NEWS

Blowing whistle on price cheats

 

Careless talk costs money… lots of money.

The law has changed and conversations between companies about prices, markets and contracts that were more-or-less legal a decade ago are now under scrutiny like never before.

Gentlemen's agreements between rival firms - what may have seemed like old commonsense understandings about how to compete but not to the point of driving each other out of business - now carry the danger of directors spending an early retirement at Her Majesty's pleasure.

Now the prevailing business climate is more to benefit companies that blow the whistle on attempts by rivals to rig the market.

As Andrew Barnes, managing partner of law firm Howes Percival's Norwich office, explained, the 1998 Competition Act gave what is now the Office of Fair Trading (OFT) the power to fine firms up to 10pc of their turnover if found guilty of anti-competitive behaviour. It brought the UK into line with European competition policy.

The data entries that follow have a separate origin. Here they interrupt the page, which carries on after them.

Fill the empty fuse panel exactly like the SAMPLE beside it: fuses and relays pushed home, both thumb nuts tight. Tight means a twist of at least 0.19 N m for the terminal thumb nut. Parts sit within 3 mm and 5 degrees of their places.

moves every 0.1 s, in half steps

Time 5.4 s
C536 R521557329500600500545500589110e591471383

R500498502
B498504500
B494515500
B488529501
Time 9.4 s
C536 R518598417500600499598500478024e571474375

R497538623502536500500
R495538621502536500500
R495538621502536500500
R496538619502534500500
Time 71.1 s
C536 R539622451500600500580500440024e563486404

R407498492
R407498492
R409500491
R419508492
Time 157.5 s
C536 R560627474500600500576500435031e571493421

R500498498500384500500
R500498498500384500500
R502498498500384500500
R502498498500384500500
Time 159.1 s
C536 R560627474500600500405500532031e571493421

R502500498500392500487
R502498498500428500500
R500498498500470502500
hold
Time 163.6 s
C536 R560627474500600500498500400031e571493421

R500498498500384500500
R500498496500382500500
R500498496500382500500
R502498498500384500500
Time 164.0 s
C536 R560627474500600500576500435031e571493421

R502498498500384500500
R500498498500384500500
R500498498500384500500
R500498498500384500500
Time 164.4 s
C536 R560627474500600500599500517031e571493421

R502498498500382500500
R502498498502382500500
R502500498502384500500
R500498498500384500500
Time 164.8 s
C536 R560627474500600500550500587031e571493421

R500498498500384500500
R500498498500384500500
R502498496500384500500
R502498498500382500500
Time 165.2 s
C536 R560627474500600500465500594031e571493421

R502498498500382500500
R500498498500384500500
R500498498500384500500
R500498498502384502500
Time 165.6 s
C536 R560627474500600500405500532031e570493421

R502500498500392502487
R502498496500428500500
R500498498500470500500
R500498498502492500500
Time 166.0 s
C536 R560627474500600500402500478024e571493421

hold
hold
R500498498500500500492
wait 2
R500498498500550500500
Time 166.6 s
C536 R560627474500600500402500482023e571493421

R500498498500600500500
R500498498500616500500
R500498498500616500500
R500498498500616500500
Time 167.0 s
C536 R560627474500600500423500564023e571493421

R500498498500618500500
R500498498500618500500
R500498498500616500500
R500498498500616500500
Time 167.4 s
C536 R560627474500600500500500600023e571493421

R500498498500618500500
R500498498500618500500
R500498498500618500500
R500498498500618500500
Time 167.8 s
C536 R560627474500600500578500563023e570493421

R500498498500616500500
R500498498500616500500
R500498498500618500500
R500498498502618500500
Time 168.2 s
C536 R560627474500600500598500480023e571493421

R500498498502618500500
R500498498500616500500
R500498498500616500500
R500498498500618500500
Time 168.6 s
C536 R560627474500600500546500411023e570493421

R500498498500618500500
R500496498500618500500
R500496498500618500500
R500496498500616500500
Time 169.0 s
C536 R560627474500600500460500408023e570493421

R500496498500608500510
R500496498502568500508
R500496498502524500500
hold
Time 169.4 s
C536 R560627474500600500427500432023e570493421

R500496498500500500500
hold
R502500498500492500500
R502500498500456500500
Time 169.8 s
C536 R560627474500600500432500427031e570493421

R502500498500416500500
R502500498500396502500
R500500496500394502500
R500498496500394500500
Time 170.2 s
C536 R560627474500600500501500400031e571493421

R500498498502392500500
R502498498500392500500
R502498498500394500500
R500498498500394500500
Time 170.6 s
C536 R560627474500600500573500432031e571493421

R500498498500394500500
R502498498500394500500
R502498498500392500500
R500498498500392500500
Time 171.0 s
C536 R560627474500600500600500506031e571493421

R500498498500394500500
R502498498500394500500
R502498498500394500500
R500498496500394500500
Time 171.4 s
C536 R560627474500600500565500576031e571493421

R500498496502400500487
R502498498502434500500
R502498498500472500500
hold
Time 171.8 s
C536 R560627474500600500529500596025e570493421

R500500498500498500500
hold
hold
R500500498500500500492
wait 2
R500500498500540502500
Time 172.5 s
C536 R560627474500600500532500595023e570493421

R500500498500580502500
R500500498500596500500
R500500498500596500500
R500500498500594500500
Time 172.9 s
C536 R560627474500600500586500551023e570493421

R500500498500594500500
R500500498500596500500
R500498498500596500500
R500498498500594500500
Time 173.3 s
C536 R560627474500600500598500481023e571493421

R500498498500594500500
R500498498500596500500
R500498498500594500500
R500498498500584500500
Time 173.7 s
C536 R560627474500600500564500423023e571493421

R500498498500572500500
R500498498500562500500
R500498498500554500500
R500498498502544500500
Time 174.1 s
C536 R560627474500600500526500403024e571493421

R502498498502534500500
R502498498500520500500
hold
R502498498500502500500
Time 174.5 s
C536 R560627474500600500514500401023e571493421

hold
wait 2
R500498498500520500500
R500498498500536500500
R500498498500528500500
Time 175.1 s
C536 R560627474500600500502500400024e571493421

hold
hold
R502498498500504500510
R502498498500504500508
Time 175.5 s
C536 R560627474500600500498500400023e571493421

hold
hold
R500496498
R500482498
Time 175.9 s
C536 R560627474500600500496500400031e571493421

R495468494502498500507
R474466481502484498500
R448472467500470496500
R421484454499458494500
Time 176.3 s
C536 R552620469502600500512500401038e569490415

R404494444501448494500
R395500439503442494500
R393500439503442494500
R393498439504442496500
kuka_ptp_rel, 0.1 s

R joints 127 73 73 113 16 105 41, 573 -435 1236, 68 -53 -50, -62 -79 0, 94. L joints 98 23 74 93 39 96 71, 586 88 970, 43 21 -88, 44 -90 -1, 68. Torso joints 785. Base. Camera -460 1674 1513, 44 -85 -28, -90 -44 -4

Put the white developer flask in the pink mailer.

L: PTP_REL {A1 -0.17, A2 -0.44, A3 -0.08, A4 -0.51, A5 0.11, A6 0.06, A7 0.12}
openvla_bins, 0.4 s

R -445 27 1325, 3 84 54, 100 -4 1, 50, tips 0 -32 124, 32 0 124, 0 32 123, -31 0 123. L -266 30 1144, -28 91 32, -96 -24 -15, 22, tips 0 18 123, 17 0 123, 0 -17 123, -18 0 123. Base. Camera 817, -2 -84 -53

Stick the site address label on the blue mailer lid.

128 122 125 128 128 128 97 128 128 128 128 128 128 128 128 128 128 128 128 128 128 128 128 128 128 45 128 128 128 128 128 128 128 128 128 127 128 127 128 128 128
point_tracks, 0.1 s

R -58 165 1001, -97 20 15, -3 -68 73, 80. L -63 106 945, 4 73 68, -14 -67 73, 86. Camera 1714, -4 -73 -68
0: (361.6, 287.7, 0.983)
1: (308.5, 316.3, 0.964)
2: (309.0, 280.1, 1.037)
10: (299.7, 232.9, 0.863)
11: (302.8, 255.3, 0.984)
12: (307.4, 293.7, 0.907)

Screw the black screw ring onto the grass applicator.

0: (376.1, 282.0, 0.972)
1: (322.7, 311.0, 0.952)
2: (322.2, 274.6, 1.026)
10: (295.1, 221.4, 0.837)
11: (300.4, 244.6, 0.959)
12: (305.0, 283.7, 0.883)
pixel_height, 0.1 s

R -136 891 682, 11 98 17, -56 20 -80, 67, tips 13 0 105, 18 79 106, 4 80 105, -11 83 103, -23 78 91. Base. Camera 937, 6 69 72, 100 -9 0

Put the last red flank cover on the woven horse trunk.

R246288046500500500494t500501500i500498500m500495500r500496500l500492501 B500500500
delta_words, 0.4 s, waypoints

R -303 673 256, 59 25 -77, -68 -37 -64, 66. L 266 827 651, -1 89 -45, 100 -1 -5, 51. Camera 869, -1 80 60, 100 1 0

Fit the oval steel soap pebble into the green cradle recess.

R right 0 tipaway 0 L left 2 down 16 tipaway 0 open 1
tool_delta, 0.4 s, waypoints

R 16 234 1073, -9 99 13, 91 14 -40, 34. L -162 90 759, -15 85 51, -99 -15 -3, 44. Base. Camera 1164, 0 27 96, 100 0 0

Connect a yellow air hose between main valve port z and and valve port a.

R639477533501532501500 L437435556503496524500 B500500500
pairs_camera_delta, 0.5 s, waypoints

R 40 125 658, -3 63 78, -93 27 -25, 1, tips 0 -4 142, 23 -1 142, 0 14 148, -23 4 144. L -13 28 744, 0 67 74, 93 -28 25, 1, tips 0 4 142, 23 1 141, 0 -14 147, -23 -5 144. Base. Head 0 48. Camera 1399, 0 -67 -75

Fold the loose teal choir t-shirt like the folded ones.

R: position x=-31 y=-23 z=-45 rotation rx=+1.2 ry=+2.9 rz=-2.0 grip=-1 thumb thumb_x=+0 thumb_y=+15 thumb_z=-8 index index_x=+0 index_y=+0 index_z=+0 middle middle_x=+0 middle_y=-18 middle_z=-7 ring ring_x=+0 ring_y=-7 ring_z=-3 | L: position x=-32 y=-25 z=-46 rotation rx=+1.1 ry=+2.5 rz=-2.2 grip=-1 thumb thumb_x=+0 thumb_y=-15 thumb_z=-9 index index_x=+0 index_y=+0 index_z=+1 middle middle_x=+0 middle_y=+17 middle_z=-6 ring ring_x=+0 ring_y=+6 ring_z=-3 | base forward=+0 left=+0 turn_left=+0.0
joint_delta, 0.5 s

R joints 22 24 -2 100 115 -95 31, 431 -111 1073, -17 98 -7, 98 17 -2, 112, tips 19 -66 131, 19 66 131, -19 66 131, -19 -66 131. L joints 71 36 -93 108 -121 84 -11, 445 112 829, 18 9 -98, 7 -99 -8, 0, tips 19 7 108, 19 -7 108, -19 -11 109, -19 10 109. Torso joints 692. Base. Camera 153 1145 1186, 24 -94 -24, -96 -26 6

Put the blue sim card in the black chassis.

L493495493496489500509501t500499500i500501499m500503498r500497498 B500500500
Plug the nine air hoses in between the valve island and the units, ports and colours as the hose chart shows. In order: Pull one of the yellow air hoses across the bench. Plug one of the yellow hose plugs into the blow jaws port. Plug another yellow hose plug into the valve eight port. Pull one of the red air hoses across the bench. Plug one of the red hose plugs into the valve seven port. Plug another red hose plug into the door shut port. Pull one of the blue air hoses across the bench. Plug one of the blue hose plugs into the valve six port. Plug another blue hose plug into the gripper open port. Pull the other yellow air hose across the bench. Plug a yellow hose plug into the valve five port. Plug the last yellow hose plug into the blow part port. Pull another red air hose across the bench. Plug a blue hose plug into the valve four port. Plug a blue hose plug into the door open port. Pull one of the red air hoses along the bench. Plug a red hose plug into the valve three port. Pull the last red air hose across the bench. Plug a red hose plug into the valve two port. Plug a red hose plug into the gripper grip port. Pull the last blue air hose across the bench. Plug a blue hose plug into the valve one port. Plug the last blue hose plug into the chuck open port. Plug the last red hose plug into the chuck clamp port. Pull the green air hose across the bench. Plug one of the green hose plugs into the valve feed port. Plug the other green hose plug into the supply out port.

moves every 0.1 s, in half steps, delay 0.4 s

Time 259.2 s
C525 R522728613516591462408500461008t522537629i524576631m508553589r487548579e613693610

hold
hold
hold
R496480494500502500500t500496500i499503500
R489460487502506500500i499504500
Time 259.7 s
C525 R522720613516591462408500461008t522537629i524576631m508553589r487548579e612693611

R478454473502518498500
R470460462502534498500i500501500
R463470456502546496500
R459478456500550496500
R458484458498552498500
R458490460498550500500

The law was bolstered in 2002 with the Enterprise Act, which made it a criminal offence for the first time in the UK to participate in a cartel - carrying the penalty of substantial fines and a maximum prison sentence of five years for executives falling foul of the law.

The change in legislation has reinvigorated the OFT and sparked a series of high-profile investigations into alleged market-rigging across different industries.

The change in the tally of fines levied by the regulator tells the story.

“The annual fines handed out by the OFT have grown rapidly,” said Mr Barnes.

“In 2007, the figure was £237m, a vast increase on the £3.1m in 2006 and £697,000 in 2005.”

Among the OFT's headline-grabbing cases was the £121m fine imposed on British Airways last year for colluding with rival Virgin over fuel surcharges.

More recently, fines totalling £116m have been levied against some supermarket chains and dairies for involvement in price-fixing of dairy products, particularly milk.

Ten companies, including JJB Sports, Umbro Holdings and Manchester United, were fined £16m for fixing the price of replica football kits.

The latest OFT probe has seen the regulator issue “statements of objections” against 112 construction firms - including some major regional players like RG Carter, Balfour Beatty and Kier Regional - for alleged bid-rigging on public-sector building contracts.

More than 40 companies on the list have already admitted price-fixing, a further 37 - including Balfour Beatty subsidiary Mansell - have applied for “leniency”.

RG Carter has denied any malpractice and has declared that, on the basis of its own thorough investigation, there is no case to answer.

The OFT's construction investigation - and its early case against British Airways - underline another quirk of the new legal system.

In the BA case, Virgin escaped a fine from the OFT because it had notified the regulator as soon as it became aware of a possible breach of the law.

Firms can now seek to mitigate possible fines by admitting malpractice - and by blowing the whistle on the other firms involved.

“In the UK, as in the US, the OFT policy dictates that if an organisation involved in anti-competitive practices informs the OFT - that is, whistleblowing - then they will receive a full immunity from financial sanction, provided among other things they were not a ringleader and the OFT has not started an investigation,” explained Mr Barnes.

“Subsequent whistleblowers can also expect some leniency if they satisfy certain criteria: for example, they were not a ringleader and they cease all cartel activity immediately.”

Yet the OFT has also found itself on the wrong side of the courts.

The regulator recently paid £100,000 in compensation to Morrisons after wrongly suggesting in a press release that the supermarket chain was involved in the rigging of milk, cheese and butter prices.

But are those companies yet to feel the touch of the OFT aware of how the law change might affect the way they have done business in the past and the way they conduct their affairs today?

The regulator told the EDP that while it carried out some work to “educate” businesses about the new legal climate, companies had a “responsibility to find out for themselves about these issues”.

“It is not much of a defence to say that you didn't know it was the law,” said an OFT spokesman.

Morten Hviid, professor of competition law at the Norwich Law School and ESRC Centre for Competition Policy at the University of East Anglia, said the change in legal culture had been swift.

“There has been a rapid development in the laws regulating how firms interact with each other and in the powers given to the competition authorities to enforce these,” said Prof Hviid.

“It is not clear whether firms have been keeping up with these developments, for example through training of management and key personnel.”

But could the new system - which promises greater consumer protection against rigged markets and fixed prices - have unintended consquences?

Could the glut of OFT investigations leave consumers with the impression that all companies are on the make and all markets are skewed?

Mr Barnes said: “Recent research has suggested that UK consumer confidence has hit a 13-year low.

“It is questionable whether this public feeling is solely as a result of the issues with Northern Rock, the slowing down of the housing market or more generally the credit crunch, or whether the recent activities of the OFT have also played their part.”